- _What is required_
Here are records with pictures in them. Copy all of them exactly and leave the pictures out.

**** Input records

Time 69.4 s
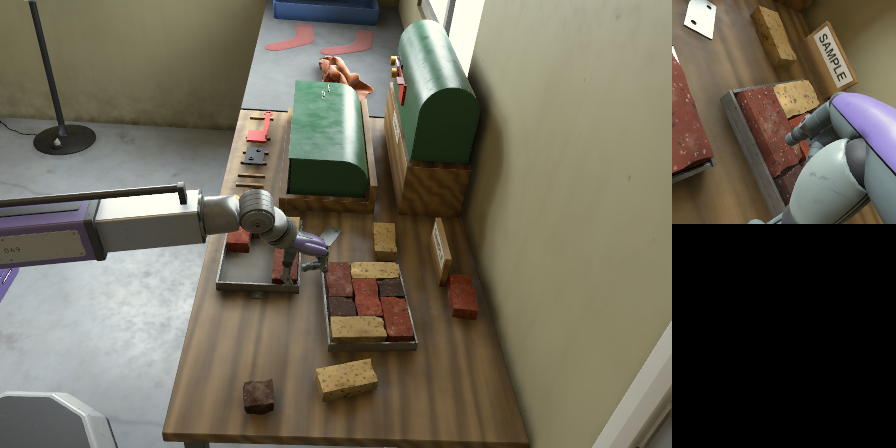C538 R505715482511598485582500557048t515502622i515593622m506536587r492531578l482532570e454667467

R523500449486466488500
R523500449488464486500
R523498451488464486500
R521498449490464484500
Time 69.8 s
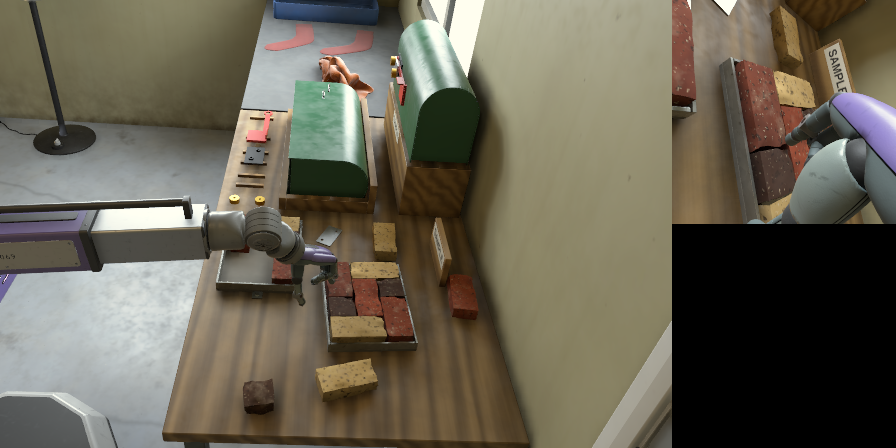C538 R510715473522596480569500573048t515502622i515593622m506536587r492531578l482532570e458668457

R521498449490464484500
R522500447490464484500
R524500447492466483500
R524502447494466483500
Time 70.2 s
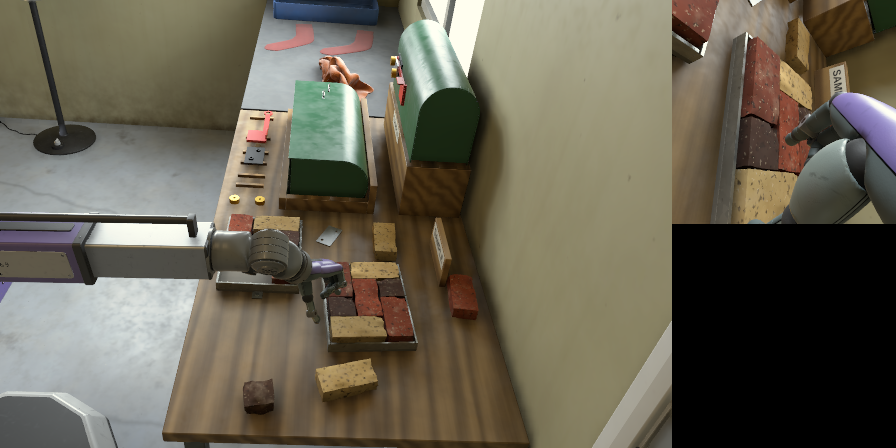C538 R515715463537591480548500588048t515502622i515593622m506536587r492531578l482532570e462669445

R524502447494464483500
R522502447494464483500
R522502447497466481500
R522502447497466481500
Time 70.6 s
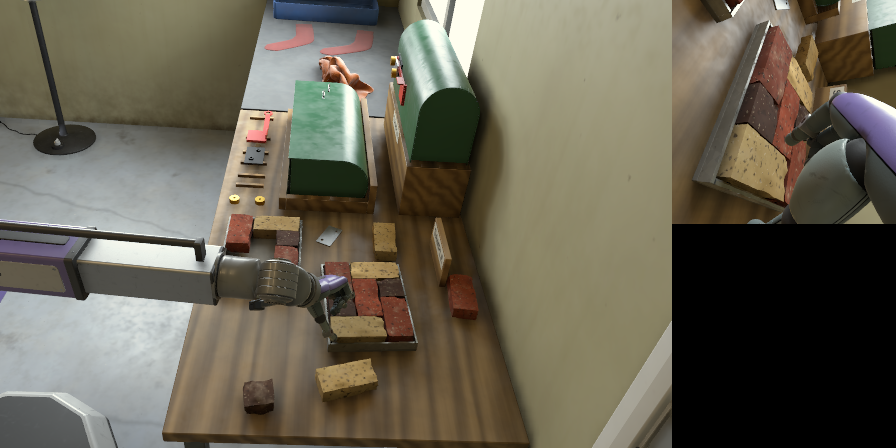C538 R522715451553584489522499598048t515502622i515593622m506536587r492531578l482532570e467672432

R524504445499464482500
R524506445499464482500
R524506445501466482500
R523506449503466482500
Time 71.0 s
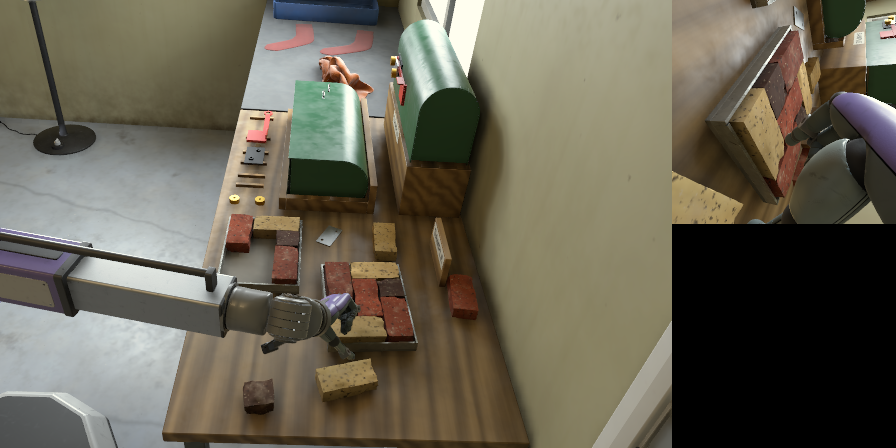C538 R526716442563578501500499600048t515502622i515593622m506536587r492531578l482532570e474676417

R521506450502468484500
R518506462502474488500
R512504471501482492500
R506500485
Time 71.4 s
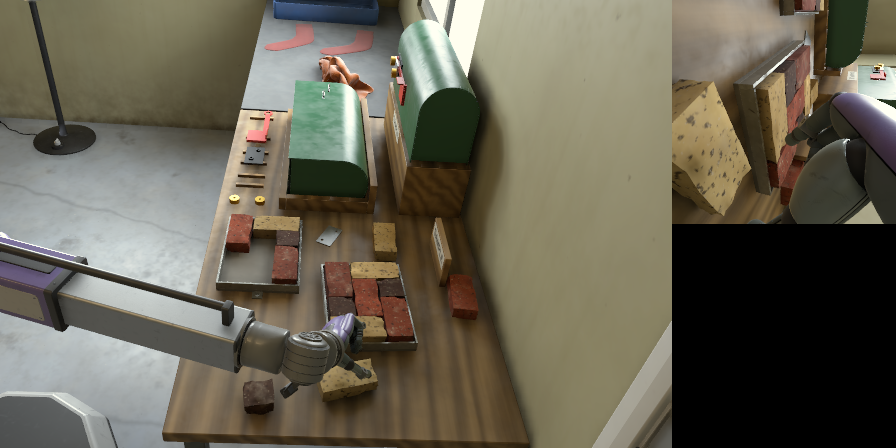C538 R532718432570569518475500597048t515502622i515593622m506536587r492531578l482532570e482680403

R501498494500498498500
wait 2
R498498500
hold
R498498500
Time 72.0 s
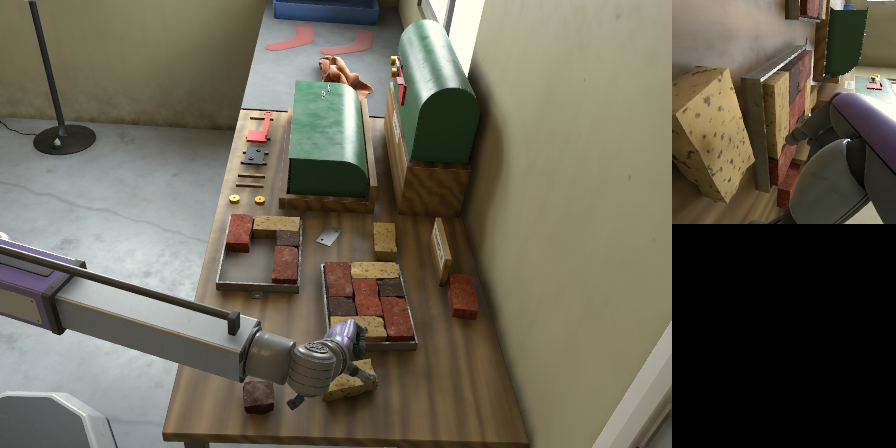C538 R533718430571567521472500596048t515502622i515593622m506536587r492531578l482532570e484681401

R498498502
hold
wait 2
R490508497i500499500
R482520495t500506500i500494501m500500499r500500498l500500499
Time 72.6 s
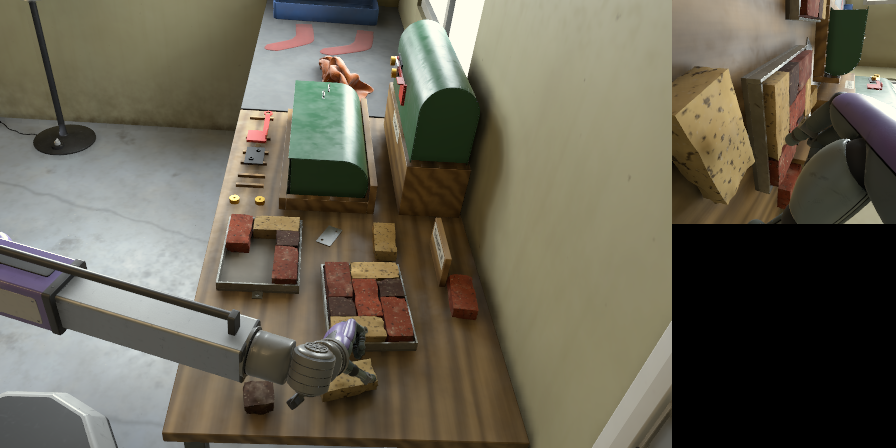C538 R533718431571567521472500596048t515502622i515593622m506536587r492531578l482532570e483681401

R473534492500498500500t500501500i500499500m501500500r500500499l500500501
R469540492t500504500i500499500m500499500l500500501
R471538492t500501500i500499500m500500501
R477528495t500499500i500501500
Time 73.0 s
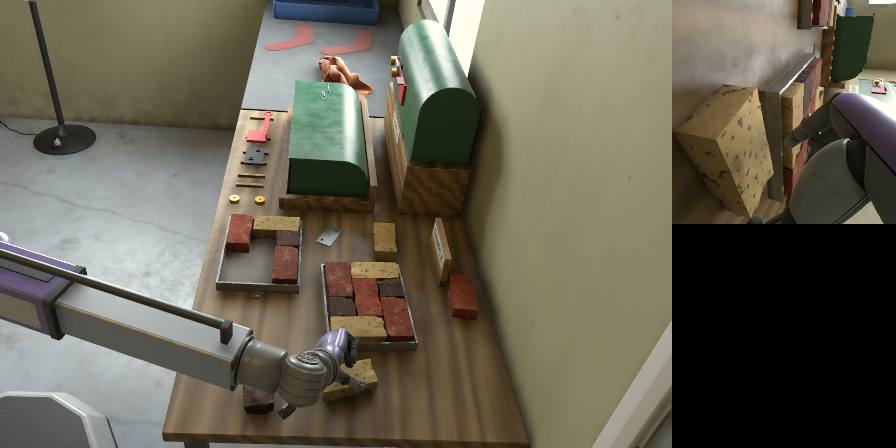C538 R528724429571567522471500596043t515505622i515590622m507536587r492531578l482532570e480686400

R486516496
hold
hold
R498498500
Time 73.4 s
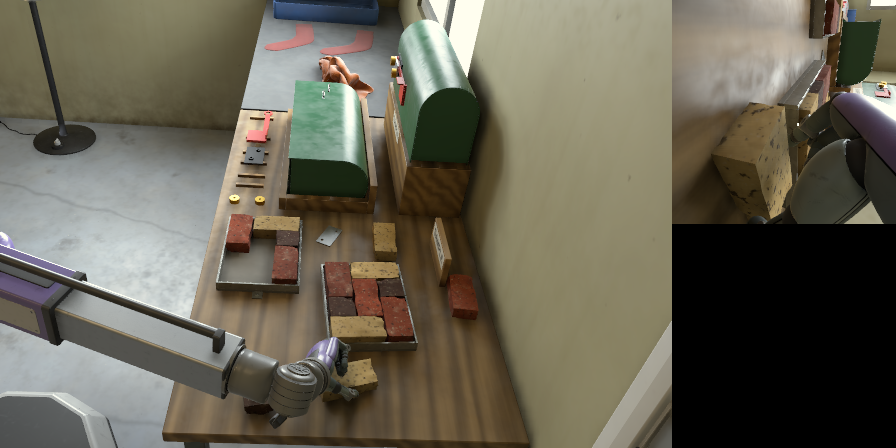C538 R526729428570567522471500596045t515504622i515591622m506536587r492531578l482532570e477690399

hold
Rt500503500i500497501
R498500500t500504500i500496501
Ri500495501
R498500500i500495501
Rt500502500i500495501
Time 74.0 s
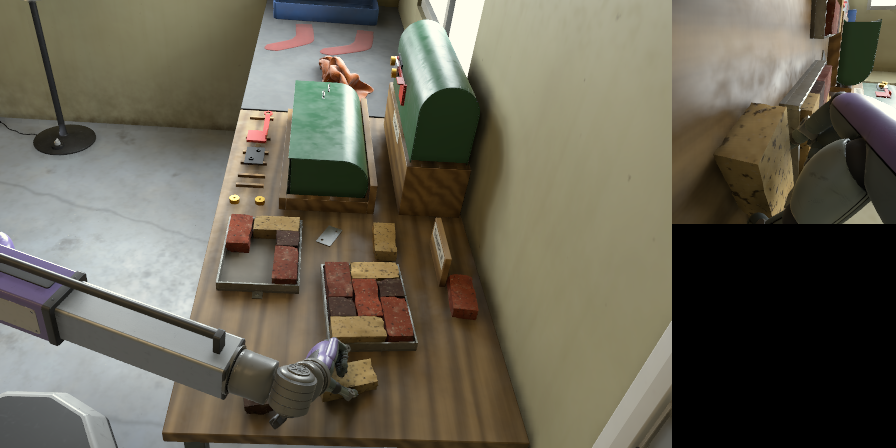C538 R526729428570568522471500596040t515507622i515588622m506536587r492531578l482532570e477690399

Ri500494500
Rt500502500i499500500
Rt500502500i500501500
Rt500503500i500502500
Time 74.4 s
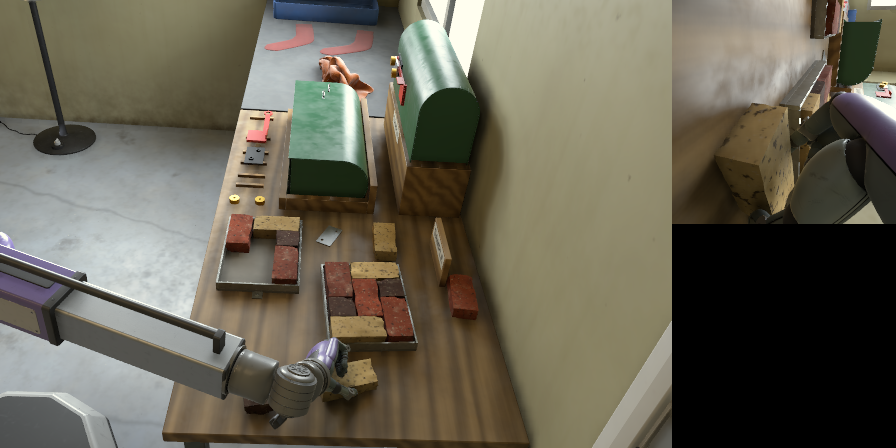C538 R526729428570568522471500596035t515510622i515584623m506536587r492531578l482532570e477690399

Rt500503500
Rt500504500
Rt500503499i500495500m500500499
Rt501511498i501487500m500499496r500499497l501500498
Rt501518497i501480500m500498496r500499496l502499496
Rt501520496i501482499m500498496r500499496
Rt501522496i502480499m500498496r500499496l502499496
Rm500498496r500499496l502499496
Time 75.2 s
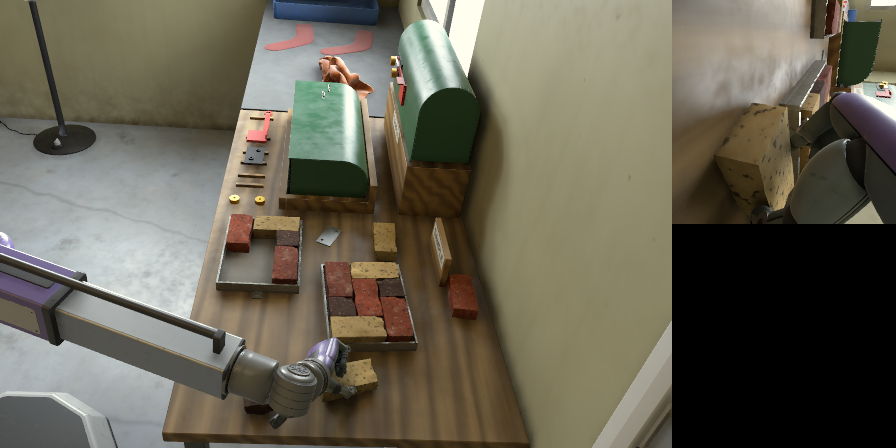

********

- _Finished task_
Time 69.4 s
C538 R505715482511598485582500557048t515502622i515593622m506536587r492531578l482532570e454667467

R523500449486466488500
R523500449488464486500
R523498451488464486500
R521498449490464484500
Time 69.8 s
C538 R510715473522596480569500573048t515502622i515593622m506536587r492531578l482532570e458668457

R521498449490464484500
R522500447490464484500
R524500447492466483500
R524502447494466483500
Time 70.2 s
C538 R515715463537591480548500588048t515502622i515593622m506536587r492531578l482532570e462669445

R524502447494464483500
R522502447494464483500
R522502447497466481500
R522502447497466481500
Time 70.6 s
C538 R522715451553584489522499598048t515502622i515593622m506536587r492531578l482532570e467672432

R524504445499464482500
R524506445499464482500
R524506445501466482500
R523506449503466482500
Time 71.0 s
C538 R526716442563578501500499600048t515502622i515593622m506536587r492531578l482532570e474676417

R521506450502468484500
R518506462502474488500
R512504471501482492500
R506500485
Time 71.4 s
C538 R532718432570569518475500597048t515502622i515593622m506536587r492531578l482532570e482680403

R501498494500498498500
wait 2
R498498500
hold
R498498500
Time 72.0 s
C538 R533718430571567521472500596048t515502622i515593622m506536587r492531578l482532570e484681401

R498498502
hold
wait 2
R490508497i500499500
R482520495t500506500i500494501m500500499r500500498l500500499
Time 72.6 s
C538 R533718431571567521472500596048t515502622i515593622m506536587r492531578l482532570e483681401

R473534492500498500500t500501500i500499500m501500500r500500499l500500501
R469540492t500504500i500499500m500499500l500500501
R471538492t500501500i500499500m500500501
R477528495t500499500i500501500
Time 73.0 s
C538 R528724429571567522471500596043t515505622i515590622m507536587r492531578l482532570e480686400

R486516496
hold
hold
R498498500
Time 73.4 s
C538 R526729428570567522471500596045t515504622i515591622m506536587r492531578l482532570e477690399

hold
Rt500503500i500497501
R498500500t500504500i500496501
Ri500495501
R498500500i500495501
Rt500502500i500495501
Time 74.0 s
C538 R526729428570568522471500596040t515507622i515588622m506536587r492531578l482532570e477690399

Ri500494500
Rt500502500i499500500
Rt500502500i500501500
Rt500503500i500502500
Time 74.4 s
C538 R526729428570568522471500596035t515510622i515584623m506536587r492531578l482532570e477690399

Rt500503500
Rt500504500
Rt500503499i500495500m500500499
Rt501511498i501487500m500499496r500499497l501500498
Rt501518497i501480500m500498496r500499496l502499496
Rt501520496i501482499m500498496r500499496
Rt501522496i502480499m500498496r500499496l502499496
Rm500498496r500499496l502499496
Time 75.2 s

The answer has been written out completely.